Pandas Performance issue in Series with MultiIndex

Code Sample

In [81]: sd_series = pd.Series(range(1000), index=pd.MultiIndex.from_product([range(100), range(10)]))

In [82]: def f_loc():
    ...:     for l1 in sd_series.index.levels[0]:
    ...:         _ = sd_series.loc[l1]
    ...:         

In [83]: def f_iloc():
    ...:     for i, l1 in enumerate(sd_series.index.levels[0]):
    ...:         _ = sd_series.iloc[10*i:10*(i+1)]
    ...: 

In [84]: def f_pd_groupby():
    ...:     for l1, group in sd_series.groupby(level=0):
    ...:         _ = group
    ...:         

In [85]: def f_groupby():
    ...:     for l1, group in groupby(sd_series.items(), lambda it: it[0][0]):
    ...:         _ = group
    ...:         
    ...:         

In [86]: %timeit f_loc()
55.7 ms ± 1.78 ms per loop (mean ± std. dev. of 7 runs, 10 loops each)

In [87]: %timeit f_iloc()
18.8 ms ± 665 µs per loop (mean ± std. dev. of 7 runs, 100 loops each)

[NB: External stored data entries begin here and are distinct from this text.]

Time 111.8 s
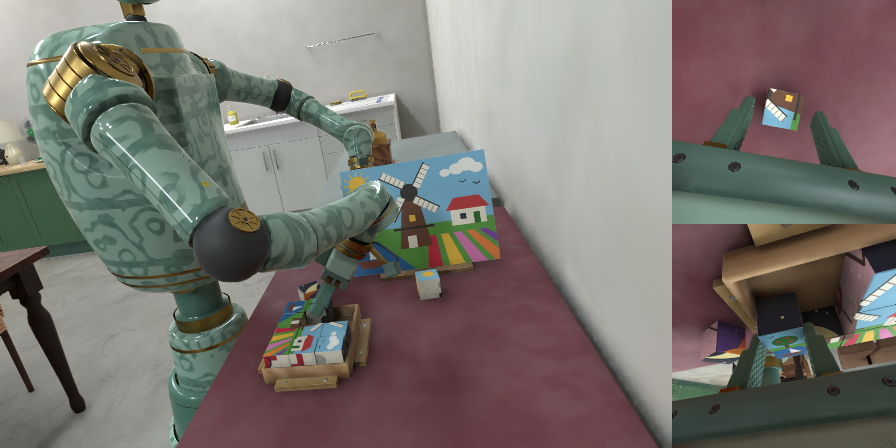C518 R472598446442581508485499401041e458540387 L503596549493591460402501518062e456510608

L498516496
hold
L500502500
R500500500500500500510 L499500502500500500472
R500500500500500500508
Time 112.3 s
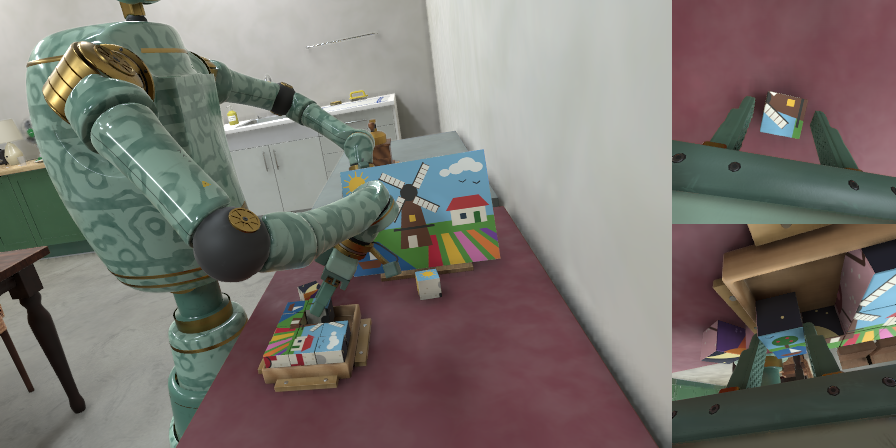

In [88]: %timeit f_pd_groupby()
17.5 ms ± 230 µs per loop (mean ± std. dev. of 7 runs, 10 loops each)

In [89]: %timeit f_groupby()
374 µs ± 6.77 µs per loop (mean ± std. dev. of 7 runs, 1000 loops each)

Problem description

There seems to be a significant performance issue when extracting data from a Series with a MultiIndex so that it is actually faster (by a factor 100) to use itertools.groupby than either loc, iloc, or pd.groupby. I've found some issues with MultiIndex in the past with get_loc but that has been fixed. Apologies if I missed something else.

Output of `pd.show_versions()`

INSTALLED VERSIONS ------------------ commit: None python: 3.6.4.final.0 python-bits: 64 OS: Darwin OS-release: 15.6.0 machine: x86_64 processor: i386 byteorder: little LC_ALL: None LANG: fr_FR.UTF-8 LOCALE: en_US.UTF-8 pandas: 0.22.0 pytest: None pip: 9.0.1 setuptools: 36.5.0 Cython: None numpy: 1.14.0 scipy: None pyarrow: None xarray: None IPython: 6.2.1 sphinx: None patsy: None dateutil: 2.6.1 pytz: 2017.3 blosc: None bottleneck: None tables: None numexpr: None feather: None matplotlib: None openpyxl: None xlrd: None xlwt: None xlsxwriter: None lxml: None bs4: None html5lib: None sqlalchemy: None pymysql: None psycopg2: None jinja2: None s3fs: None fastparquet: None pandas_gbq: None pandas_datareader: None

Comment From: jreback

not sure what you are trying to show here.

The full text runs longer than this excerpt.